The instanceId is one such entry that acts like a marker. It is the ID of an event created by Veeam Backup & Replication. The ID can be looked up in the Veeam Backup & Replication Event Reference.

For example, if a user exceeds the permitted number of attempts for multi-factor authentication, a Syslog entry with the instanceId 40206 is generated.

Let us look at what such a query would look like in Kibana.

Note: The information refers to the setup described in the first blog post.

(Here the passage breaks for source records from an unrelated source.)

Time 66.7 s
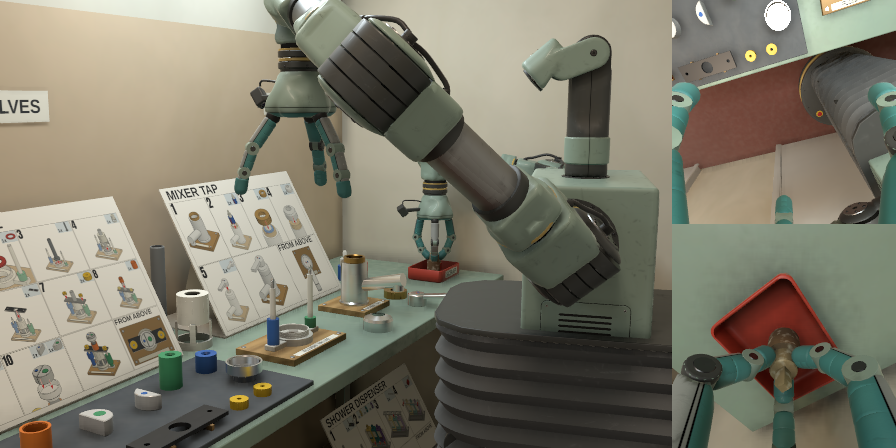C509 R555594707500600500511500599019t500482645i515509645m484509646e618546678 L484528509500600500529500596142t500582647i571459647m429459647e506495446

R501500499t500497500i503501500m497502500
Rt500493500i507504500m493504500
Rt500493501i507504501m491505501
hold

  1. Access the web console by navigating to https://<your server>:5601. The username is elastic, and the password is defined in the .env file for the ELK stack deployment.
  2. Enter Discover in the search field and click on Discover / Analytics to open the Discover pane.
  3. To change the data view, click metrics-* in the upper left area and select Veeam Backup & Replication.

     

  4. All stored Syslog entries are displayed.

     

  5. Type instanceId : "40206" in the KQL query field. Adjust the time range if necessary (upper right area). All events with instanceID are displayed.

     

Of course, extended queries can also be carried out to perform complex searches. If you want to search for the instanceID 41600, Malware Activity, and the ActivityType "RansomwareNotes", we can use the following query:

vbr_data.instanceId : "41600" and vbr_data.ActivityType : "RansomwareNotes"

Note: This Logstash configuration creates the vbr_data.<value> fields.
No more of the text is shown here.